Над Рекой. Былое - страница 13

Шрифт
Интервал


За Верховодками – дом и огород Бодиных. Это самый оживленный отрезок улицы: здесь стучат, лязгают, поют, хохочут… В доме три первоклассных мастера: старик, жестянщик Бодин, сын его Мойсей, ювелир, а по нашему «злотник», дочь Мэйта – швея, она же и чулочница, которая держит чулочную и швейную машину и мастериц при них. Мойсей, или как все зовут его «Моська», выделывает кольца, чинит браслеты, броши, лудит, паяет, смешит мастериц, а по субботним вечерам мистифицирует соседей и рассказывает анекдоты про городских чиновников и богатых евреев-лавочников. Это высокий, тощий, смешливый парень лет под 30, которого не удается оженить, несмотря на все старания родных. Он ест запрещенную евреям свиную колбасу, играет с нами в бабки и охотно становится «на караул» подавать предупреждающие сигналы, когда мы забираемся в чужие сады и огороды.

Дом Бодиных привлекает главным образом мусором под окнами, в котором можно отыскать обрезки жести, проволоки, лоскутки, катушки из-под ниток. Набив карманы дрянью, я вместе с другими ротозеями подтягиваемся на подоконник, чтобы подсмотреть, что творится в доме. И видим, как старый Бодин, облачившись в «талес»10, молится своему израильскому Богу, как Моська дует в трубочку на раскаленный уголь, на котором дрожит и качается расплавленный металл, как крутится чулочная машина. Потом мы задираем мастериц, передразнивая их болтовню, а когда они плещут в нас водой, швыряем через окно крапиву, щепки, коробочки репейника. Тогда на улицу выскакивает Мэйта с метлой или помелом – и мы спасаемся под берег.

Мистифицирует Моська так: сначала начищает до сияния «камаши», потом накидывает черный плащ с бронзовой застежкой в виде льва. Надевает чиновничью фуражку с темно-зеленым бархатным околышем, кокардой и гербом.
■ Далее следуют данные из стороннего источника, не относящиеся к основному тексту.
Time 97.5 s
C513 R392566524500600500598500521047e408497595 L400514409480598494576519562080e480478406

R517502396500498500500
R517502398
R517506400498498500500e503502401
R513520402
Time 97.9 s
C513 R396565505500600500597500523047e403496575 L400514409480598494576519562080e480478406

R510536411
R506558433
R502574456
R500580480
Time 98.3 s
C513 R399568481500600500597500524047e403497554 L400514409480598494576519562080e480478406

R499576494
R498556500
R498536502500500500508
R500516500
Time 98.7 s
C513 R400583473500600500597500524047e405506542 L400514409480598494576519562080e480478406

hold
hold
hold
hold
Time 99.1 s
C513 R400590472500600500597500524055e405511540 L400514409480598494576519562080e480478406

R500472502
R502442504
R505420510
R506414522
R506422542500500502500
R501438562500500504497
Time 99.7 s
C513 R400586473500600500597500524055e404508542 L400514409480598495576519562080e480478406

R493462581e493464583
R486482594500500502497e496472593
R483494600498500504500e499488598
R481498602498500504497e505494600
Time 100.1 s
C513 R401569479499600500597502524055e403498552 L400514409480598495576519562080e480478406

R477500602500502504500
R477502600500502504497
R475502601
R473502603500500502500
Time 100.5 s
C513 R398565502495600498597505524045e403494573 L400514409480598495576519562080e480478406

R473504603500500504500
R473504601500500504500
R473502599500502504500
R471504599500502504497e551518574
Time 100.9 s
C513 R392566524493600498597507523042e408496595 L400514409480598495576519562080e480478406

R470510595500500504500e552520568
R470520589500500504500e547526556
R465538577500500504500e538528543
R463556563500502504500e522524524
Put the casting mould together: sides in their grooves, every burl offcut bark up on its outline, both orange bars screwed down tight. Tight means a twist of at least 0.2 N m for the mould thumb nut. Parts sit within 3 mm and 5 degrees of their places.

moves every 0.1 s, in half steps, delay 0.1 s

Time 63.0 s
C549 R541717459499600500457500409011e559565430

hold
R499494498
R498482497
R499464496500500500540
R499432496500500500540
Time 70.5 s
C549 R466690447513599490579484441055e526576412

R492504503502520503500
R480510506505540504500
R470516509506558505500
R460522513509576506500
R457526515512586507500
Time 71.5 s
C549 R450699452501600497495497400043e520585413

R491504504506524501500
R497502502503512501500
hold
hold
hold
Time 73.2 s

Затем приклеивает фальшивые усы, насовывает дрожащее пенсне с голубыми стеклами. И наконец – берет портфель и лакированную трость с серебристым набалдашником. В снаряжении принимает горячее участие Мəйта, которая потом, давясь от смеха, следит за тем, как брат устраивает представление. Покашливая басом, шествует Моська по набережной, озирая окна, заглядывая в огороды, задирая голову на вывески и отмечая карандашом в портфеле.

– Кто бы это? – тревожится пани Праснецова, прильнув к окну.

– Не иначе, как санитарная комиссия… – откликается пан Праснец, провожая Моську пытливым взглядом.